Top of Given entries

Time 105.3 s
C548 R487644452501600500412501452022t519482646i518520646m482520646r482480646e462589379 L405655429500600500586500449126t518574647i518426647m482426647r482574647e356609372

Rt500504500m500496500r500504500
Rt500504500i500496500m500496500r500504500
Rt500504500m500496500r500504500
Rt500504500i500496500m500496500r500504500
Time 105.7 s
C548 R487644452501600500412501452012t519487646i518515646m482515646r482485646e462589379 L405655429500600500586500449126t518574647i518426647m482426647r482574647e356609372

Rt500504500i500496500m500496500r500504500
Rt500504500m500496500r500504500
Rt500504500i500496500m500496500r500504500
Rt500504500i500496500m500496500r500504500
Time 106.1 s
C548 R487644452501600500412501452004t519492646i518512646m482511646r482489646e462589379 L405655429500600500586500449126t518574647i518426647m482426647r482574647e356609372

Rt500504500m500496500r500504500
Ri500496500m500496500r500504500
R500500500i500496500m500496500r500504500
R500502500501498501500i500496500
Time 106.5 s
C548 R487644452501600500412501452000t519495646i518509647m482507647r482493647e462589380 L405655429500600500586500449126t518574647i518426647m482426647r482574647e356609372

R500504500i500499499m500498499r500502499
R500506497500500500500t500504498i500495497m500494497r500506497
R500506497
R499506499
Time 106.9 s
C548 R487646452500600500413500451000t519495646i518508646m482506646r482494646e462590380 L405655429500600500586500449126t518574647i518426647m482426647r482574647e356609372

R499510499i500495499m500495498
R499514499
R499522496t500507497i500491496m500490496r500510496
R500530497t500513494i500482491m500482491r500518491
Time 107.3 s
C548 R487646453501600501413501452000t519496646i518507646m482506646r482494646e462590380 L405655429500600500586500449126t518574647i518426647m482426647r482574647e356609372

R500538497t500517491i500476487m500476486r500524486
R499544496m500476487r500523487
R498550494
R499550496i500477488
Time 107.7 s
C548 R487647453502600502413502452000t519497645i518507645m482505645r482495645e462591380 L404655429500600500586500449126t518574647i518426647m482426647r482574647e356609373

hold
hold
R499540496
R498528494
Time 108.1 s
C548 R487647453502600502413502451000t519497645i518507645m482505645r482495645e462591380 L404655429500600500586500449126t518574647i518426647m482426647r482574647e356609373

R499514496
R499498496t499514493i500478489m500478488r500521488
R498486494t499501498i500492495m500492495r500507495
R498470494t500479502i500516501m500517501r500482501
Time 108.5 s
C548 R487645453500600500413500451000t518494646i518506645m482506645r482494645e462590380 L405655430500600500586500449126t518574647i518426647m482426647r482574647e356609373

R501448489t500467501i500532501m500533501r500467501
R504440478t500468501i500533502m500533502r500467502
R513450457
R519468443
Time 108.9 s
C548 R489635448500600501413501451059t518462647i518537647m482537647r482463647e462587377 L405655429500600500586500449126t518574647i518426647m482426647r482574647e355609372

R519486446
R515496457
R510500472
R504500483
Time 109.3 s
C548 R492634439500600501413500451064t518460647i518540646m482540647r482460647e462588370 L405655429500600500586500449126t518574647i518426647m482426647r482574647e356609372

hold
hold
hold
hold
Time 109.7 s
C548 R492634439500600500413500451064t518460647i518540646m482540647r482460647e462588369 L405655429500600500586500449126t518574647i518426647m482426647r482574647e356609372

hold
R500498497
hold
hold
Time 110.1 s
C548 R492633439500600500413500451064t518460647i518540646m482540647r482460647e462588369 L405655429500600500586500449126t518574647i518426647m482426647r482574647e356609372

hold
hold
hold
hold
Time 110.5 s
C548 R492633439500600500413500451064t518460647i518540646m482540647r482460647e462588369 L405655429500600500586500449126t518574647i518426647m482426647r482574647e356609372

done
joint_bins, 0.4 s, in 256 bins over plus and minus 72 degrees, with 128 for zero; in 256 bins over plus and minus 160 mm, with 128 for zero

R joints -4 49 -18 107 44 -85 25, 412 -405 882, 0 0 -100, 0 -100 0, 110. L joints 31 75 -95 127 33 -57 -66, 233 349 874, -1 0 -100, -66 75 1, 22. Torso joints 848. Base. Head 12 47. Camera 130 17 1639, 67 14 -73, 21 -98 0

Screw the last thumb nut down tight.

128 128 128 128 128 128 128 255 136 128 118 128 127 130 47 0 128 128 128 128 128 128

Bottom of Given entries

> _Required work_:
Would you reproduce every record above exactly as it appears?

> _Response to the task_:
Time 105.3 s
C548 R487644452501600500412501452022t519482646i518520646m482520646r482480646e462589379 L405655429500600500586500449126t518574647i518426647m482426647r482574647e356609372

Rt500504500m500496500r500504500
Rt500504500i500496500m500496500r500504500
Rt500504500m500496500r500504500
Rt500504500i500496500m500496500r500504500
Time 105.7 s
C548 R487644452501600500412501452012t519487646i518515646m482515646r482485646e462589379 L405655429500600500586500449126t518574647i518426647m482426647r482574647e356609372

Rt500504500i500496500m500496500r500504500
Rt500504500m500496500r500504500
Rt500504500i500496500m500496500r500504500
Rt500504500i500496500m500496500r500504500
Time 106.1 s
C548 R487644452501600500412501452004t519492646i518512646m482511646r482489646e462589379 L405655429500600500586500449126t518574647i518426647m482426647r482574647e356609372

Rt500504500m500496500r500504500
Ri500496500m500496500r500504500
R500500500i500496500m500496500r500504500
R500502500501498501500i500496500
Time 106.5 s
C548 R487644452501600500412501452000t519495646i518509647m482507647r482493647e462589380 L405655429500600500586500449126t518574647i518426647m482426647r482574647e356609372

R500504500i500499499m500498499r500502499
R500506497500500500500t500504498i500495497m500494497r500506497
R500506497
R499506499
Time 106.9 s
C548 R487646452500600500413500451000t519495646i518508646m482506646r482494646e462590380 L405655429500600500586500449126t518574647i518426647m482426647r482574647e356609372

R499510499i500495499m500495498
R499514499
R499522496t500507497i500491496m500490496r500510496
R500530497t500513494i500482491m500482491r500518491
Time 107.3 s
C548 R487646453501600501413501452000t519496646i518507646m482506646r482494646e462590380 L405655429500600500586500449126t518574647i518426647m482426647r482574647e356609372

R500538497t500517491i500476487m500476486r500524486
R499544496m500476487r500523487
R498550494
R499550496i500477488
Time 107.7 s
C548 R487647453502600502413502452000t519497645i518507645m482505645r482495645e462591380 L404655429500600500586500449126t518574647i518426647m482426647r482574647e356609373

hold
hold
R499540496
R498528494
Time 108.1 s
C548 R487647453502600502413502451000t519497645i518507645m482505645r482495645e462591380 L404655429500600500586500449126t518574647i518426647m482426647r482574647e356609373

R499514496
R499498496t499514493i500478489m500478488r500521488
R498486494t499501498i500492495m500492495r500507495
R498470494t500479502i500516501m500517501r500482501
Time 108.5 s
C548 R487645453500600500413500451000t518494646i518506645m482506645r482494645e462590380 L405655430500600500586500449126t518574647i518426647m482426647r482574647e356609373

R501448489t500467501i500532501m500533501r500467501
R504440478t500468501i500533502m500533502r500467502
R513450457
R519468443
Time 108.9 s
C548 R489635448500600501413501451059t518462647i518537647m482537647r482463647e462587377 L405655429500600500586500449126t518574647i518426647m482426647r482574647e355609372

R519486446
R515496457
R510500472
R504500483
Time 109.3 s
C548 R492634439500600501413500451064t518460647i518540646m482540647r482460647e462588370 L405655429500600500586500449126t518574647i518426647m482426647r482574647e356609372

hold
hold
hold
hold
Time 109.7 s
C548 R492634439500600500413500451064t518460647i518540646m482540647r482460647e462588369 L405655429500600500586500449126t518574647i518426647m482426647r482574647e356609372

hold
R500498497
hold
hold
Time 110.1 s
C548 R492633439500600500413500451064t518460647i518540646m482540647r482460647e462588369 L405655429500600500586500449126t518574647i518426647m482426647r482574647e356609372

hold
hold
hold
hold
Time 110.5 s
C548 R492633439500600500413500451064t518460647i518540646m482540647r482460647e462588369 L405655429500600500586500449126t518574647i518426647m482426647r482574647e356609372

done
joint_bins, 0.4 s, in 256 bins over plus and minus 72 degrees, with 128 for zero; in 256 bins over plus and minus 160 mm, with 128 for zero

R joints -4 49 -18 107 44 -85 25, 412 -405 882, 0 0 -100, 0 -100 0, 110. L joints 31 75 -95 127 33 -57 -66, 233 349 874, -1 0 -100, -66 75 1, 22. Torso joints 848. Base. Head 12 47. Camera 130 17 1639, 67 14 -73, 21 -98 0

Screw the last thumb nut down tight.

128 128 128 128 128 128 128 255 136 128 118 128 127 130 47 0 128 128 128 128 128 128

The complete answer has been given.